I am trying to figure out how absolute errors of matrix elements in a real symmetric matrix propagate over to its eigenvalues.
My attempt:
Let $A$ be a real symmetric $n\times n$ matrix. Let $$\lambda_1 \geq \dots \geq \lambda_n$$ be its eigenvalues. We kan define the eigenvalues as functions of symmetric matrices, $\lambda_k(A) \quad \forall k=1,\dots, n$ since they are real and can be ordered.

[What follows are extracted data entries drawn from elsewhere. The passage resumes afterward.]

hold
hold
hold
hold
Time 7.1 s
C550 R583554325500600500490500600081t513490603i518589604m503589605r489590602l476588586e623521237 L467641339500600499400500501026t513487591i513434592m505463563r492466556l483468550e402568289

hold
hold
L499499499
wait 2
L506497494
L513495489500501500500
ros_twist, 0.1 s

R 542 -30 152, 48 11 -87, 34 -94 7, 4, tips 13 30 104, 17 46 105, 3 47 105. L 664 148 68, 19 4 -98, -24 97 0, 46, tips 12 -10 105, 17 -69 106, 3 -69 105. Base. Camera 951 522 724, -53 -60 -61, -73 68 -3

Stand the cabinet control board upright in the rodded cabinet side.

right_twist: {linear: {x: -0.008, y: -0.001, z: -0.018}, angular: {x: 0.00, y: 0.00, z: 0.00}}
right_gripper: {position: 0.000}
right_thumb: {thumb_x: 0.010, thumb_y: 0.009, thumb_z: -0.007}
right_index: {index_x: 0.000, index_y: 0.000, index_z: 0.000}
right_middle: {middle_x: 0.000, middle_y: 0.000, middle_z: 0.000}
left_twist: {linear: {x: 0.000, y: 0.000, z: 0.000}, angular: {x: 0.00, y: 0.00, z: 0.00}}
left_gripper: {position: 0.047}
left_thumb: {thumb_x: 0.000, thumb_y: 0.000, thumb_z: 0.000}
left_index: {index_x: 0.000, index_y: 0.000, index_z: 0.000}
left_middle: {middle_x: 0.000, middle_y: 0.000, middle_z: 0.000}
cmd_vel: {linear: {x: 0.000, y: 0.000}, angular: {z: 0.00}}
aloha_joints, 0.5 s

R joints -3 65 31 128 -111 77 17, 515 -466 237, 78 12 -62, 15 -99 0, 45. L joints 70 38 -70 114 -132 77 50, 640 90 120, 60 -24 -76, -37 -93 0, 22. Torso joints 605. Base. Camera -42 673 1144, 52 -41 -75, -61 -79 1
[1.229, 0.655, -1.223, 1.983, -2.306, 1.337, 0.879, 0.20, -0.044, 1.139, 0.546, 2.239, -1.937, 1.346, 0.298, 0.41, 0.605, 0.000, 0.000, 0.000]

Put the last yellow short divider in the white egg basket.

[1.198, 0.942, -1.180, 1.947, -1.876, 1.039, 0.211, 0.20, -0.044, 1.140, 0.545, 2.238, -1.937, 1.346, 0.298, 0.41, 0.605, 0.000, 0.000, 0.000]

Assuming the eigenvalues are $C^1$, from Taylor's theorem one can make an error estimate for the eigenvalue $\lambda_k$ as function of the error of $A$: $$\left|\lambda_k(A+E) - \lambda_k(A)\right| \leq \sum_{i,j}\max_{c\in\langle0,1\rangle}\left|\frac{\partial\lambda_k}{\partial A_{ij}}(A+cE)\right|\left|\epsilon_{ij}\right| \leq \sum_{i,j}\max_{B}\left|\frac{\partial\lambda_k}{\partial A_{ij}}(B)\right|\left|\epsilon_{ij}\right|,$$ where $E=(\epsilon_{ij})_{ij}$ is a symmetric matrix of errors in $A$.
We have $\det(\lambda_k(A)I - A) = 0 \quad \forall \text{ real symmetric matrices }A$. Using the implicit function theorem and Jacobi's formula for derivative of determinant, I get$\DeclareMathOperator{\Tr}{Tr} \DeclareMathOperator{\Co}{Co}$ $$\frac{\partial\lambda_k}{\partial A_{ij}}(A) = \frac{1}{\Tr\Co(\lambda_kI-A)}\Co (\lambda_kI-A)_{ij},$$ where $\Co$ stands for cofactor matrix.
For $n=2$ $$\frac{\partial\lambda_k}{\partial A}(A) = \frac{1}{(\lambda_k-a_{11}) + (\lambda_k-a_{22})} \left[\begin{matrix} \lambda_k - a_{22} & a_{21} \\ a_{12} & \lambda_k - a_{22} \end{matrix}\right],$$ and since $\det(\lambda_k(A)I - A) = 0, \quad (\lambda_k-a_{11})(\lambda_k-a_{22}) = {a_{12}}^2.$ Using this, we get $$\begin{aligned} \left|\frac{\partial\lambda_k}{\partial A_{11}}(A)\right| &= \left|\frac{\lambda_k - a_{22}}{(\lambda_k-a_{11}) + (\lambda_k-a_{22})}\right| \leq 1 \\ \left|\frac{\partial\lambda_k}{\partial A_{12}}(A)\right| &= \left|\frac{\sqrt{(\lambda_k - a_{11})(\lambda_k - a_{22})}}{(\lambda_k-a_{11}) + (\lambda_k-a_{22})}\right| \leq \frac{1}{2} \\ \left|\frac{\partial\lambda_k}{\partial A_{22}}(A)\right| &= \left|\frac{\lambda_k - a_{11}}{(\lambda_k-a_{11}) + (\lambda_k-a_{22})}\right| \leq 1 \end{aligned}.$$ This means $\left|\lambda_k(A+E) - \lambda_k(A)\right| \leq \left|\epsilon_{11}\right|+\left|\epsilon_{12}\right|+\left|\epsilon_{22}\right|$. The error propagates linearly with prefactor one for symmetric $2\times2$ matrices.
How can I generalize this result to real symmetric matrices of arbitrary dimension?